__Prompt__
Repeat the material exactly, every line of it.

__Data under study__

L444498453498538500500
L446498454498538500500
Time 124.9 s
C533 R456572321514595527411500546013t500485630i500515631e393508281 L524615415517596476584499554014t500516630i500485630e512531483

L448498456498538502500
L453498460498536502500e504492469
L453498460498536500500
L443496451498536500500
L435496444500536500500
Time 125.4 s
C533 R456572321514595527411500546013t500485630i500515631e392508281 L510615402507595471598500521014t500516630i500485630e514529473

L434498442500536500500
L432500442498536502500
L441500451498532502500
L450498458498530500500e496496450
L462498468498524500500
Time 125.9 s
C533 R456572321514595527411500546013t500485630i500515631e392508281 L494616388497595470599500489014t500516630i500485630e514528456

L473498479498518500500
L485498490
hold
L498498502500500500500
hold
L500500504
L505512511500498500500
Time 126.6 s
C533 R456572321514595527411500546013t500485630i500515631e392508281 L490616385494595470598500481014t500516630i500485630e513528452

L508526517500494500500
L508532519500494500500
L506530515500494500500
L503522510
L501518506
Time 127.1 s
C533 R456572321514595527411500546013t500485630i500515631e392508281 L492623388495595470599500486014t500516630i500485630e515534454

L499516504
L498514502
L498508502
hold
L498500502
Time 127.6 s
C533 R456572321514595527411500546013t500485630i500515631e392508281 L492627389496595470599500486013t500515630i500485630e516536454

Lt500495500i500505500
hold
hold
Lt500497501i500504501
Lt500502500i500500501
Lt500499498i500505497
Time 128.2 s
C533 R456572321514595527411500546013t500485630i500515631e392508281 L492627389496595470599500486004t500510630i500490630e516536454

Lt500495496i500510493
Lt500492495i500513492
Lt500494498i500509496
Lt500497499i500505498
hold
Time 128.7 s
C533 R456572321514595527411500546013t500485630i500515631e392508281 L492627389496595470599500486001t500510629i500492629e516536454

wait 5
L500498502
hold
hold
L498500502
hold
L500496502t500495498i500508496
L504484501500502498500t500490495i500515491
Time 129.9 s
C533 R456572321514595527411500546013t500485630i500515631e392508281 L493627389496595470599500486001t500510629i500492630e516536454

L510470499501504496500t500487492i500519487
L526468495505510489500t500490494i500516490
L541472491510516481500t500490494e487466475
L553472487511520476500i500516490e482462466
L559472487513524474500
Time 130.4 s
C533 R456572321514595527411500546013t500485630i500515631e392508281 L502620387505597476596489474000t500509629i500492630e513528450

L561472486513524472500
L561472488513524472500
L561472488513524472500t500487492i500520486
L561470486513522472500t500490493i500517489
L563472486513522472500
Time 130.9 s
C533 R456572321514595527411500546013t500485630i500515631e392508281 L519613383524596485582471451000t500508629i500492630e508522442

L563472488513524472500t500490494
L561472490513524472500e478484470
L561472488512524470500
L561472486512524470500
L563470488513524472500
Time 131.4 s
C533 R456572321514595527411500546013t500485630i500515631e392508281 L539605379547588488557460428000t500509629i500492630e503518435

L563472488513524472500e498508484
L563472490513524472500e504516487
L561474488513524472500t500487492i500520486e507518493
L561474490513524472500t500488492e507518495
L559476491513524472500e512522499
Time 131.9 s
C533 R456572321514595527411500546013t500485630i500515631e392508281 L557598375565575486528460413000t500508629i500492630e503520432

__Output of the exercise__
L444498453498538500500
L446498454498538500500
Time 124.9 s
C533 R456572321514595527411500546013t500485630i500515631e393508281 L524615415517596476584499554014t500516630i500485630e512531483

L448498456498538502500
L453498460498536502500e504492469
L453498460498536500500
L443496451498536500500
L435496444500536500500
Time 125.4 s
C533 R456572321514595527411500546013t500485630i500515631e392508281 L510615402507595471598500521014t500516630i500485630e514529473

L434498442500536500500
L432500442498536502500
L441500451498532502500
L450498458498530500500e496496450
L462498468498524500500
Time 125.9 s
C533 R456572321514595527411500546013t500485630i500515631e392508281 L494616388497595470599500489014t500516630i500485630e514528456

L473498479498518500500
L485498490
hold
L498498502500500500500
hold
L500500504
L505512511500498500500
Time 126.6 s
C533 R456572321514595527411500546013t500485630i500515631e392508281 L490616385494595470598500481014t500516630i500485630e513528452

L508526517500494500500
L508532519500494500500
L506530515500494500500
L503522510
L501518506
Time 127.1 s
C533 R456572321514595527411500546013t500485630i500515631e392508281 L492623388495595470599500486014t500516630i500485630e515534454

L499516504
L498514502
L498508502
hold
L498500502
Time 127.6 s
C533 R456572321514595527411500546013t500485630i500515631e392508281 L492627389496595470599500486013t500515630i500485630e516536454

Lt500495500i500505500
hold
hold
Lt500497501i500504501
Lt500502500i500500501
Lt500499498i500505497
Time 128.2 s
C533 R456572321514595527411500546013t500485630i500515631e392508281 L492627389496595470599500486004t500510630i500490630e516536454

Lt500495496i500510493
Lt500492495i500513492
Lt500494498i500509496
Lt500497499i500505498
hold
Time 128.7 s
C533 R456572321514595527411500546013t500485630i500515631e392508281 L492627389496595470599500486001t500510629i500492629e516536454

wait 5
L500498502
hold
hold
L498500502
hold
L500496502t500495498i500508496
L504484501500502498500t500490495i500515491
Time 129.9 s
C533 R456572321514595527411500546013t500485630i500515631e392508281 L493627389496595470599500486001t500510629i500492630e516536454

L510470499501504496500t500487492i500519487
L526468495505510489500t500490494i500516490
L541472491510516481500t500490494e487466475
L553472487511520476500i500516490e482462466
L559472487513524474500
Time 130.4 s
C533 R456572321514595527411500546013t500485630i500515631e392508281 L502620387505597476596489474000t500509629i500492630e513528450

L561472486513524472500
L561472488513524472500
L561472488513524472500t500487492i500520486
L561470486513522472500t500490493i500517489
L563472486513522472500
Time 130.9 s
C533 R456572321514595527411500546013t500485630i500515631e392508281 L519613383524596485582471451000t500508629i500492630e508522442

L563472488513524472500t500490494
L561472490513524472500e478484470
L561472488512524470500
L561472486512524470500
L563470488513524472500
Time 131.4 s
C533 R456572321514595527411500546013t500485630i500515631e392508281 L539605379547588488557460428000t500509629i500492630e503518435

L563472488513524472500e498508484
L563472490513524472500e504516487
L561474488513524472500t500487492i500520486e507518493
L561474490513524472500t500488492e507518495
L559476491513524472500e512522499
Time 131.9 s
C533 R456572321514595527411500546013t500485630i500515631e392508281 L557598375565575486528460413000t500508629i500492630e503520432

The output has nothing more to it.